What is eldercare and how do I decide what I need?
Eldercare has become an integral part of our society that ensures the wellbeing of senior citizens. The form of care provided for older adults varies greatly among countries and is changing rapidly.
For most of history, the children and the extended family have taken care of the elderly. This is still the general practice in many societies. However, in the 21st century, life expectancy, decreasing family size, and the geographical dispersion of families have changed this societal norm considerably.
Today, the elderly are increasingly dependant upon government entities, charitable institutions, and private care facilities for their safety and well-being as they age.
What exactly is eldercare?
Eldercare is a broad term for older people’s specialized services that help them live safely and sometimes independently. The benefits are intended to meet their needs and requirements at different stages of their lives.
Eldercare is a broad term because it encompasses many similar terms. Some examples are:
- Elderly care
- Senior care
- Aged care
- Assisted living
- Adult daycare
- Long-term care
- Nursing home care
- Hospice care
- Home care
Why is eldercare needed?
Although eldercare is extremely useful, many senior citizens never require it. They live independently throughout their lives.
The need for eldercare arises when the elderly cannot perform the activities of daily living or ADLs.
ADLs include cooking, bathing, toileting, taking medication, cleaning, driving, and other such activities.
The reasons for the hampering of ADLs may be:
- A decline in physical health like failing eyesight, hearing impairment, arthritis, etc.
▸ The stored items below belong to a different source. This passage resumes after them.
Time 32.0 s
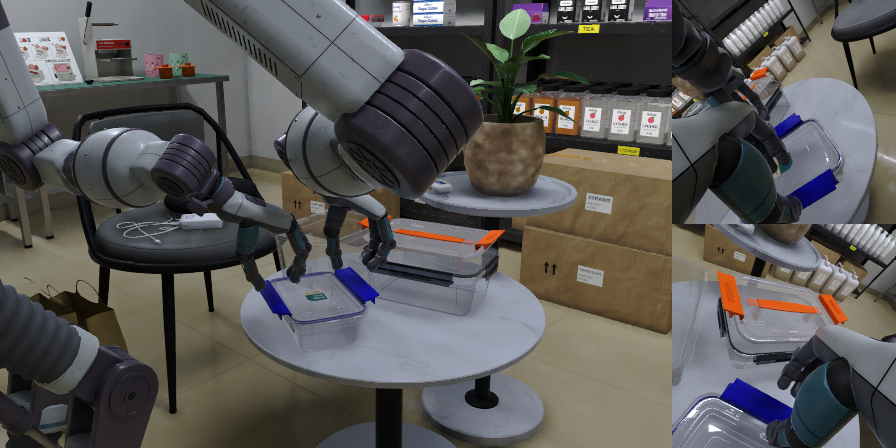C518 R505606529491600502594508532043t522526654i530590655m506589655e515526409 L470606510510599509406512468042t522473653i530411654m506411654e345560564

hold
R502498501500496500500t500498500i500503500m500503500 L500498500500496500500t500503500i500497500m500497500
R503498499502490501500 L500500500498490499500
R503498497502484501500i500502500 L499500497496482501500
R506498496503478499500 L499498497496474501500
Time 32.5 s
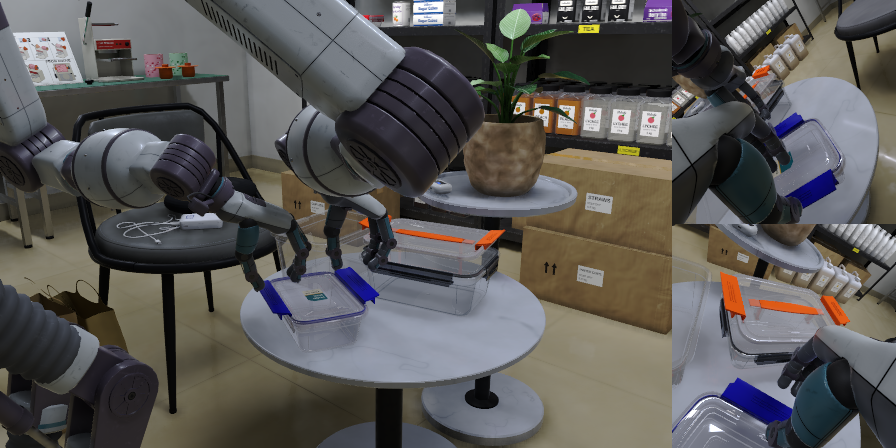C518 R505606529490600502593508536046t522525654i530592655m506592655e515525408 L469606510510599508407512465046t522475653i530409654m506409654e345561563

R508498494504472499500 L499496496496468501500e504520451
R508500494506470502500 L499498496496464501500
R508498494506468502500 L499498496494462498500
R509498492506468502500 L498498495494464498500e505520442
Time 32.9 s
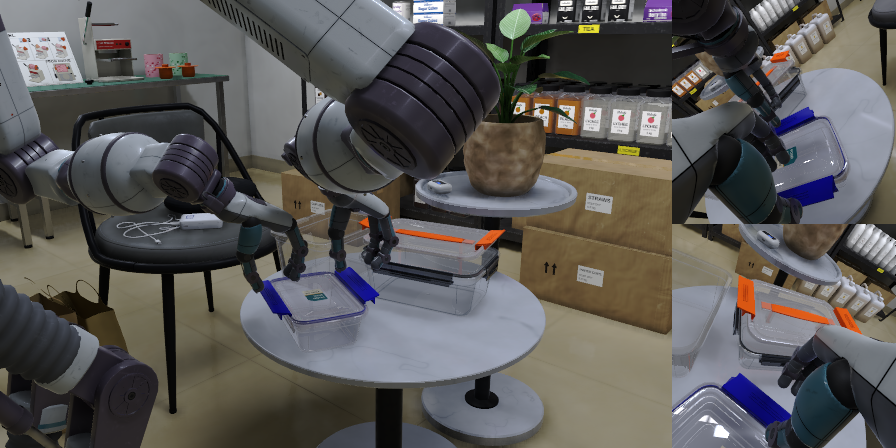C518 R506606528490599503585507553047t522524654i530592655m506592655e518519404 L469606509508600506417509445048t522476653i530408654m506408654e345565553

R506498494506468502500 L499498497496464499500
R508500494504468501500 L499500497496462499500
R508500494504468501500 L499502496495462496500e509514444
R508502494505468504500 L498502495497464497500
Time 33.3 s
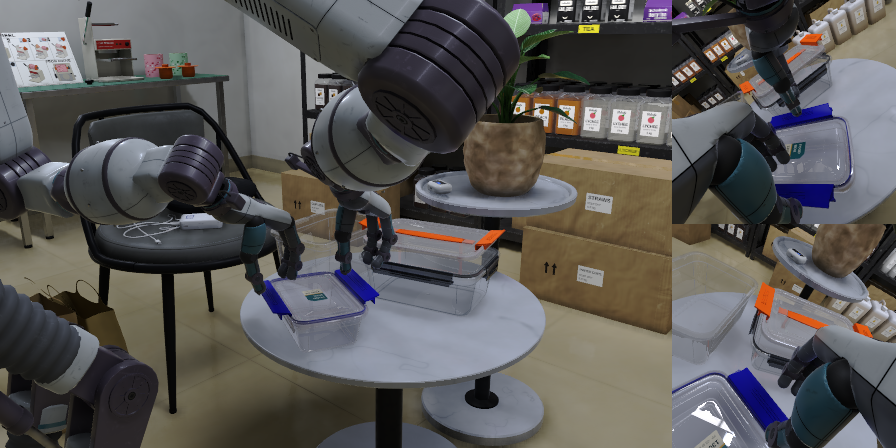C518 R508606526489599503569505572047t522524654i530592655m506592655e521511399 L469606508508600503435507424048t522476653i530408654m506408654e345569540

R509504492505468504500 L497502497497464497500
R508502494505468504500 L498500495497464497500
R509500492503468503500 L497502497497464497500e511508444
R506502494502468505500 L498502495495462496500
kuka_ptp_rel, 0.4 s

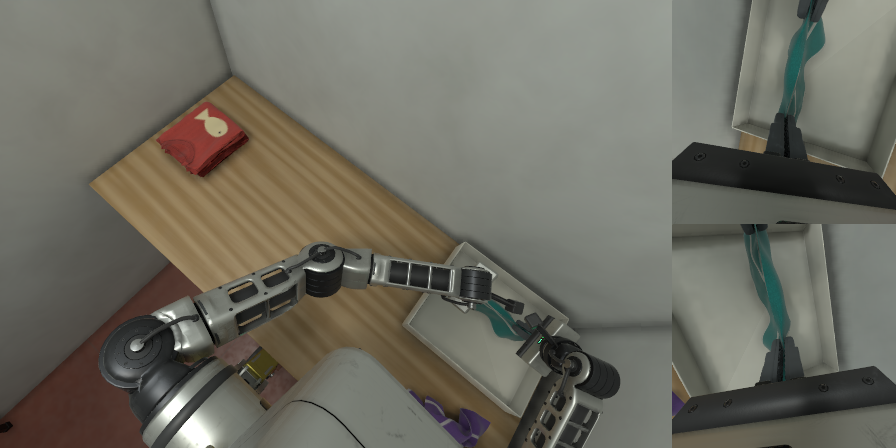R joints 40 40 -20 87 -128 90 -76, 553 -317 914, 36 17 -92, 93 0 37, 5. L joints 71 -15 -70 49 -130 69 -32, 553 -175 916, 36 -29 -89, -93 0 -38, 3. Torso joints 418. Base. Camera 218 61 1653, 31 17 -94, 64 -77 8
- A mental condition like schizophrenia, anxiety, depression, etc.
- An injury like a broken hip or limb.
- Cognitive impairment because of a condition like dementia or Alzheimer’s.
What kind of eldercare is available?
Eldercare has come a long way in recent years. Moreover, through research and development, many different types of senior care have emerged over the years.
Some more popular models of eldercare are:
Home care options for the elderly.
Home care is where the senior citizen gets supportive care at their home. The provider can be his family or a professional caregiver.
Other names for these services are:
- Family provided home care
- Domiciliary care
- Social care
- In-Home care
Adult daycare may be the perfect solution.
Adult daycare centers provide care and help to the elderly during the daytime hours. The operation takes place in an organized setting under the supervision of professional staff. Senior citizens get time for social activities while getting supervised medical attention.
This kind of eldercare is suitable for seniors who are mostly independent and require little supervision.
Independent living facilities allow for more privacy and independence.
Independent living facilities are living arrangements for the elderly. These facilities offer recreational, social activities along with transportation services.
These housing arrangements are particularly good for the mental health of senior residents.
Assisted living facilities provide supervision and care.
Assisted living provides housing arrangements for seniors. These seniors either cannot live independently or prefer not to do so. These facilities come with dedicated supervision and support.
Retirement homes, adult foster care, and personal care are some other names for assisted living facilities.
In these facilities, seniors get help with the ADLs while still maintaining a somewhat independent lifestyle.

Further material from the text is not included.